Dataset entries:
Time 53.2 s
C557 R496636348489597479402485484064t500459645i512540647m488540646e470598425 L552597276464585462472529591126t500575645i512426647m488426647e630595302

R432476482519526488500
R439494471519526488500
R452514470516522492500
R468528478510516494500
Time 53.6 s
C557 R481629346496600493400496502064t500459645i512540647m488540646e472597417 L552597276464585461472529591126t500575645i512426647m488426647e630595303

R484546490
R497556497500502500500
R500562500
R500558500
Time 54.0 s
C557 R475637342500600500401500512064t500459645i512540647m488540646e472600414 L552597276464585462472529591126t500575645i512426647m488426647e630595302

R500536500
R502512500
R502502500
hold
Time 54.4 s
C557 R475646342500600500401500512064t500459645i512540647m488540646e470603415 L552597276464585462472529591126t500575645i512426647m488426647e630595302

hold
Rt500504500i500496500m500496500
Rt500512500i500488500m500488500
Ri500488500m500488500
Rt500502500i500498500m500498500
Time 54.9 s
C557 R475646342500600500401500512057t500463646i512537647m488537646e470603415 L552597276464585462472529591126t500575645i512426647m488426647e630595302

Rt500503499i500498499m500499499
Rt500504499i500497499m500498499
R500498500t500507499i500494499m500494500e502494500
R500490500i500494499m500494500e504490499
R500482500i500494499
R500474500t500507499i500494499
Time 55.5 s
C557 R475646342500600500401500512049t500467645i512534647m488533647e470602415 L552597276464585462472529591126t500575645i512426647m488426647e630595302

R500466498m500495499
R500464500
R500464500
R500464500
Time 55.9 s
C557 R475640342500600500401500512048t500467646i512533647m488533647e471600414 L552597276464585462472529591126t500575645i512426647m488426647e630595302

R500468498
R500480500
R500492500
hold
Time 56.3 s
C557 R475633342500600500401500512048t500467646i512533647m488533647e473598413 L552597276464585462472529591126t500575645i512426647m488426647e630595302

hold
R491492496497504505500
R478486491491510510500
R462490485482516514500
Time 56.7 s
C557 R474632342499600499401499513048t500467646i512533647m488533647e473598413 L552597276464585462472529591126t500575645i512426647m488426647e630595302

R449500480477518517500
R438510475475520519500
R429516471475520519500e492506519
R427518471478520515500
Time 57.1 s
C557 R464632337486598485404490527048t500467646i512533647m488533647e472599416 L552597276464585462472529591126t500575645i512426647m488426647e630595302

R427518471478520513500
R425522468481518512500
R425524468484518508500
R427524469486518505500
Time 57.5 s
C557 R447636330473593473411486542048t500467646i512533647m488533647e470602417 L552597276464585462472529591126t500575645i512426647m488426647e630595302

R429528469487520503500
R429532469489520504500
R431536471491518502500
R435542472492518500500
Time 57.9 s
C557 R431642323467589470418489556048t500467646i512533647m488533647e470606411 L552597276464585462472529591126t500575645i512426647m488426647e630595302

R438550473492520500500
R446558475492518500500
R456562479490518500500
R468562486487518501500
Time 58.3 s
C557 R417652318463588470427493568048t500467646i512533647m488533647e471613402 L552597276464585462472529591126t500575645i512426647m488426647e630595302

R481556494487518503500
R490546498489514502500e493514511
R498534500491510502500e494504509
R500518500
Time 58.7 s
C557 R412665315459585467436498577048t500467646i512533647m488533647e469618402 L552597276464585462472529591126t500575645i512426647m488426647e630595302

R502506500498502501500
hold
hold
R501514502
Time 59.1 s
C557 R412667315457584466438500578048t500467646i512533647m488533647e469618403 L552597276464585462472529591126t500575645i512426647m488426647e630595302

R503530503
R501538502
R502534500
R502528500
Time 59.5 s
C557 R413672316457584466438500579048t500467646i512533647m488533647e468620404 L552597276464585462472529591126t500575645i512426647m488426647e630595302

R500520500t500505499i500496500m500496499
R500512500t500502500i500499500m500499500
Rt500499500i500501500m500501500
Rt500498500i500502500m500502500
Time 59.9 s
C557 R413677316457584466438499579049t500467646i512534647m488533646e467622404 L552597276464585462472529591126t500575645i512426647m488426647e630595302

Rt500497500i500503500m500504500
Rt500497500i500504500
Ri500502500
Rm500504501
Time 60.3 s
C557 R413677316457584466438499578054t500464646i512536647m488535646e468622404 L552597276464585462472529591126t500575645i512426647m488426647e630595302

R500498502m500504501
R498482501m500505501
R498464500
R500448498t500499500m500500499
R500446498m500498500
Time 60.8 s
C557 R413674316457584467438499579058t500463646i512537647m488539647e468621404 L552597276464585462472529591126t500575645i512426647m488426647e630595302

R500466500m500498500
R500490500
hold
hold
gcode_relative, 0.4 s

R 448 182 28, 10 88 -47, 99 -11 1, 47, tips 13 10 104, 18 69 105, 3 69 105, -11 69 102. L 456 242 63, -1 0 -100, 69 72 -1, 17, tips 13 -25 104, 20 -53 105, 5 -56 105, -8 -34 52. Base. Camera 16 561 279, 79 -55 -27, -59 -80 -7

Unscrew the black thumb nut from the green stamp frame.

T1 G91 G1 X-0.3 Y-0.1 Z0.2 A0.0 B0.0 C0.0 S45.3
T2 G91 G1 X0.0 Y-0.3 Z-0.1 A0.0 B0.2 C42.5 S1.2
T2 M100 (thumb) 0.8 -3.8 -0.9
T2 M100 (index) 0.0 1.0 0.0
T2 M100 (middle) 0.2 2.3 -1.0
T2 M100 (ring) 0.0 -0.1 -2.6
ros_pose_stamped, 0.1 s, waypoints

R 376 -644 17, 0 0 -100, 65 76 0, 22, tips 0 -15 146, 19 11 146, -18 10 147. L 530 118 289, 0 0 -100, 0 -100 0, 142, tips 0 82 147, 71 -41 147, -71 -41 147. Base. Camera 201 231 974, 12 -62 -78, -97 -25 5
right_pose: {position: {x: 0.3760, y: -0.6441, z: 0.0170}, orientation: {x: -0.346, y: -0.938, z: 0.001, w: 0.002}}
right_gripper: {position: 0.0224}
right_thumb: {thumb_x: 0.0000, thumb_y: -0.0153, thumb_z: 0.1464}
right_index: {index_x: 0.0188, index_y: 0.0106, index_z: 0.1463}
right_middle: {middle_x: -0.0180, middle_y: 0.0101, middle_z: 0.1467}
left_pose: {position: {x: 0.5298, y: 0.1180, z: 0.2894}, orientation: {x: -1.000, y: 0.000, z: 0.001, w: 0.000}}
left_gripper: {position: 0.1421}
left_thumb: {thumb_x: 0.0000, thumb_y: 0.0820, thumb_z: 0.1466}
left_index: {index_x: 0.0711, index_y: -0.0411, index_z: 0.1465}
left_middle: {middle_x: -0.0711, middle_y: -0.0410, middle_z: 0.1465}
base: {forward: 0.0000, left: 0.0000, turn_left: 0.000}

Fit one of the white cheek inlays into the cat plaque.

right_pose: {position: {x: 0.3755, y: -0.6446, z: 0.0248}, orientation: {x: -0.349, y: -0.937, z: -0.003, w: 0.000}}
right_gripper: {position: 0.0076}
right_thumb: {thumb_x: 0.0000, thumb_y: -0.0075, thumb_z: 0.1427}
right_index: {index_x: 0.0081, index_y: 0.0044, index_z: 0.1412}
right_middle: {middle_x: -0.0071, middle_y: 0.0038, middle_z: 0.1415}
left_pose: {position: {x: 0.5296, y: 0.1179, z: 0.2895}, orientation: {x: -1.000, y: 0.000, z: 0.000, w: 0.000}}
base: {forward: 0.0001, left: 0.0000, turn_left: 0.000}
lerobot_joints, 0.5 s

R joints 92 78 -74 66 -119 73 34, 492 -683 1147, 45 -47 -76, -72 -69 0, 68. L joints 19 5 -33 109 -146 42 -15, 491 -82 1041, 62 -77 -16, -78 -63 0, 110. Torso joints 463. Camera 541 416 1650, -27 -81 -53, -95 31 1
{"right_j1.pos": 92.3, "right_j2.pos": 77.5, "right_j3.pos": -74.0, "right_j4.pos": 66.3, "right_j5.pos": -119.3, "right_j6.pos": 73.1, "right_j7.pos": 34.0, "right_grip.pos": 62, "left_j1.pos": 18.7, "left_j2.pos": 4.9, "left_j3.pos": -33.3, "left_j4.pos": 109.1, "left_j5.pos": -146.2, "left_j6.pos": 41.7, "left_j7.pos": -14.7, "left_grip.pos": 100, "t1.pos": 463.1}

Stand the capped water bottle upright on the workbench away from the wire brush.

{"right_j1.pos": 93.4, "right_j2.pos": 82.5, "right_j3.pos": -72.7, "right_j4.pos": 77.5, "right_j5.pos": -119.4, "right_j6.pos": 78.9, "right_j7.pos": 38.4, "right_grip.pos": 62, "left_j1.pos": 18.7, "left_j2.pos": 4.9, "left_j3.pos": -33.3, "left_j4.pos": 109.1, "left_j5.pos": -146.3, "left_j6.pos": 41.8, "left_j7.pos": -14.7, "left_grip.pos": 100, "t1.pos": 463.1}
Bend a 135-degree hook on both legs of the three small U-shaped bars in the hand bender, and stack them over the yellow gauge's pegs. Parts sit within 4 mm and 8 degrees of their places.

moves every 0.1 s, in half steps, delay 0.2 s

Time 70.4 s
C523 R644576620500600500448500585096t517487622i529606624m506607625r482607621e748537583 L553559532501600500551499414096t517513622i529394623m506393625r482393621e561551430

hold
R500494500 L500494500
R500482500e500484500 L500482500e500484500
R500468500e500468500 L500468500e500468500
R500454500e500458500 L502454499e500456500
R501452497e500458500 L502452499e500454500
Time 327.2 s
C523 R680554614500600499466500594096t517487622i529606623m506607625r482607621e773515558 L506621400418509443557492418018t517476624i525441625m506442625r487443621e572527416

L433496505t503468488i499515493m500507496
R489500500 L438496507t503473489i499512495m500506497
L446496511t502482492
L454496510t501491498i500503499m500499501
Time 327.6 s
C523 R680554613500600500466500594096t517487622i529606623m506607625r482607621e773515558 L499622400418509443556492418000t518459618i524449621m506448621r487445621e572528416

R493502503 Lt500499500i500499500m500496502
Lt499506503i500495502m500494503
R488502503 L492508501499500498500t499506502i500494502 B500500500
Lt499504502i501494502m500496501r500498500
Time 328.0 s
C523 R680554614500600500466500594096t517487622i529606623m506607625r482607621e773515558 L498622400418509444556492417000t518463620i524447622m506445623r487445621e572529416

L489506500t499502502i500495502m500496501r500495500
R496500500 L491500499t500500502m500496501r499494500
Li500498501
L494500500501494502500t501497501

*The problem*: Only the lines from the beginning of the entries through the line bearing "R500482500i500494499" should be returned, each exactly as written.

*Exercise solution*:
Time 53.2 s
C557 R496636348489597479402485484064t500459645i512540647m488540646e470598425 L552597276464585462472529591126t500575645i512426647m488426647e630595302

R432476482519526488500
R439494471519526488500
R452514470516522492500
R468528478510516494500
Time 53.6 s
C557 R481629346496600493400496502064t500459645i512540647m488540646e472597417 L552597276464585461472529591126t500575645i512426647m488426647e630595303

R484546490
R497556497500502500500
R500562500
R500558500
Time 54.0 s
C557 R475637342500600500401500512064t500459645i512540647m488540646e472600414 L552597276464585462472529591126t500575645i512426647m488426647e630595302

R500536500
R502512500
R502502500
hold
Time 54.4 s
C557 R475646342500600500401500512064t500459645i512540647m488540646e470603415 L552597276464585462472529591126t500575645i512426647m488426647e630595302

hold
Rt500504500i500496500m500496500
Rt500512500i500488500m500488500
Ri500488500m500488500
Rt500502500i500498500m500498500
Time 54.9 s
C557 R475646342500600500401500512057t500463646i512537647m488537646e470603415 L552597276464585462472529591126t500575645i512426647m488426647e630595302

Rt500503499i500498499m500499499
Rt500504499i500497499m500498499
R500498500t500507499i500494499m500494500e502494500
R500490500i500494499m500494500e504490499
R500482500i500494499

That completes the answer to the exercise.